Esto se acabó, pensé.

Pero una voz interna me susurraba: "Tú puedes. Falta muy poco. Te faltan dos kilómetros." Trataba de escucharla, pero la voz era tenue y mis piernas se ponían muy pesadas. No paré, pero cada zancada era dolorosa. No eran calambres, como temía: eran mis piernas volviéndose rígidas, duras como piedras.

Kilómetro cuarenta y uno.

En el borde de la calle, miles de personas gritaban palabras de aliento. Estaba cerca la llegada. Intenté dejar de correr y ponerme a llorar, descansar, abandonar si fuera necesario... pero no pude. Mis piernas estaban en modo automático. Ya no las sentía. Ellas solas corrían. Ya no podía controlar el tiempo, y este parecía eterno.
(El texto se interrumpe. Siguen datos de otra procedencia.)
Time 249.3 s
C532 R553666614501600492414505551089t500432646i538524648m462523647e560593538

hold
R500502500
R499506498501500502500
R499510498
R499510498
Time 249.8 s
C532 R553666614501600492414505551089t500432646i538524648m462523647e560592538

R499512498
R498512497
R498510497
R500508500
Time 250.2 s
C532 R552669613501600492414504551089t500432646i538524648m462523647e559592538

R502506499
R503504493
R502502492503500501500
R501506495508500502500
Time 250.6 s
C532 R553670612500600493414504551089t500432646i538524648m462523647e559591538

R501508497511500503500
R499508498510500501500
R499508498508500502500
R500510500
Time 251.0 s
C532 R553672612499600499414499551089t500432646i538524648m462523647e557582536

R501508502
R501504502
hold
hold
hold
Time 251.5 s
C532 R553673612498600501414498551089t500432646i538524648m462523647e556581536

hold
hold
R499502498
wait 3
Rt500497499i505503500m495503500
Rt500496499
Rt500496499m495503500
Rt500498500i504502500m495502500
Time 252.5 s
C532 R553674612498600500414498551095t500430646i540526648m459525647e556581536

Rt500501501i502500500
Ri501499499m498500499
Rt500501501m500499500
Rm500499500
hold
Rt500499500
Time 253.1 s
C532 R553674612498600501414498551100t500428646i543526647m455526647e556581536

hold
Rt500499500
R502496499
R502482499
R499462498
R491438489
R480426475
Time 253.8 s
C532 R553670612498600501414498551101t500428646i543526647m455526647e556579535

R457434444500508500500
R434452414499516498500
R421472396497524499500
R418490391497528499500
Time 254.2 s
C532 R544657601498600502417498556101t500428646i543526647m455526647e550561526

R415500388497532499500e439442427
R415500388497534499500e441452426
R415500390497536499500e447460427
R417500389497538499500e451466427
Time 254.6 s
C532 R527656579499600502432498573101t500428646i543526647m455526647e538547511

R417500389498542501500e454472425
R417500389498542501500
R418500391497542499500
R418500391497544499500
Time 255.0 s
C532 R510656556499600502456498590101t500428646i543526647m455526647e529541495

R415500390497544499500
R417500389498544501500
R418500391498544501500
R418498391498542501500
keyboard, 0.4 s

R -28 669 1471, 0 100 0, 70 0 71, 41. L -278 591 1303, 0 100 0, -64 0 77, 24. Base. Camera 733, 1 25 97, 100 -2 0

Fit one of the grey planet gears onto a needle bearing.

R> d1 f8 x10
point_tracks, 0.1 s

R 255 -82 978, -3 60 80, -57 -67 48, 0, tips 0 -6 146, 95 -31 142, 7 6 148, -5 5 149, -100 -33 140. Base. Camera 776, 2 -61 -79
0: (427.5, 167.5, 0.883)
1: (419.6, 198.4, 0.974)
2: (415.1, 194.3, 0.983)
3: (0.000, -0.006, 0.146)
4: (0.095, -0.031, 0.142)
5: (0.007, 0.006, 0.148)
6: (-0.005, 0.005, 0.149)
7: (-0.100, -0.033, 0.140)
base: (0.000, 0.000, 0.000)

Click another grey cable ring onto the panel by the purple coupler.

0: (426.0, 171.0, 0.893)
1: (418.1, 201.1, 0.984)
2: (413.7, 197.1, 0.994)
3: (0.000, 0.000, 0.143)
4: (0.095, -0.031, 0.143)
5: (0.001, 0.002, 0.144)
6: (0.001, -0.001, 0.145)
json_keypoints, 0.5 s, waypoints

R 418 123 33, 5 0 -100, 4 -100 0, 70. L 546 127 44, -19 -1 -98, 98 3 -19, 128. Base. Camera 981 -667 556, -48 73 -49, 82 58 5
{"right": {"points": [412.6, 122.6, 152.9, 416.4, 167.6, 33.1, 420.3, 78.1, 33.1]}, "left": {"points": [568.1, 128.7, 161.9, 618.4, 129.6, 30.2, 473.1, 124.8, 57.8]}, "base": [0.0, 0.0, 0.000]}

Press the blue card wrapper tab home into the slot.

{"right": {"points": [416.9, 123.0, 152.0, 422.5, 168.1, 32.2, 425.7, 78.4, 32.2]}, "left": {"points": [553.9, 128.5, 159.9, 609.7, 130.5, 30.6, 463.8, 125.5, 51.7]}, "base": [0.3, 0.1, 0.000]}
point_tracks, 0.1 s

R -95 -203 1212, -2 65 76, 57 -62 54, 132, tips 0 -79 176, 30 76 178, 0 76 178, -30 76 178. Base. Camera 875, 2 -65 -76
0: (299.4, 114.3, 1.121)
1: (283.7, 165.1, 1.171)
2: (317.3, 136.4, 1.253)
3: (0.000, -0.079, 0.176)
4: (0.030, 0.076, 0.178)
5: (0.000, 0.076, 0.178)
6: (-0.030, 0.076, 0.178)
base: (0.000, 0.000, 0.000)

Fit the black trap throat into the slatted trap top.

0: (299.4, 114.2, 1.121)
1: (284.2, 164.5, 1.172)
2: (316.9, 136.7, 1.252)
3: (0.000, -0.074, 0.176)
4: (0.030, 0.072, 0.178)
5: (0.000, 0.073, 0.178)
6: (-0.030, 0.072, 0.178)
A lo lejos distinguí, borroso, el enorme arco de la llegada. Ya no sabía si eran las gafas o estaba perdiendo la razón. Continué luchando por llegar. Me daba la impresión de que, en vez de acercarme a la meta, me alejaba de ella. Finalmente, intenté rematar. El dolor intenso me lo impidió. Con trote suave, lentamente crucé la ansiada meta.

¡Lo había logrado!

Entonces desaté todas mis ansias reprimidas y lloré. Lloré de alegría. Me sentí valiente, fuerte, renovada. Tanto así que el dolor desapareció. Un paramédico se acercó para preguntarme si estaba bien. Le dije que todo estaba bien, que estaba feliz. Me pareció escucharle decir:

—No hay remedio para eso. Disfrútelo.

Una señora del equipo organizador se acercó y me abrazó. Algo me dijo. Sus palabras sonaban deliciosamente en mis oídos. Me calmaban, me alentaban.

Finalmente, la voz de papá, nuevamente llamando.

Nos volvimos a encontrar con mi hermano, Arlis, Diego y mis padres. Celebramos abrazados. Había roto mis miedos y marcado una valla en la familia, y también entre mis amigos, al haber terminado una maratón a mis diecinueve años.

No solo había cruzado una meta, crucé el umbral de la duda hacia la certeza: soy capaz.

Todo acabó de la mejor manera.

Vi todos mis temores rotos en el suelo...

Y no encuentro palabras para describir la alegría de tocar la gloria.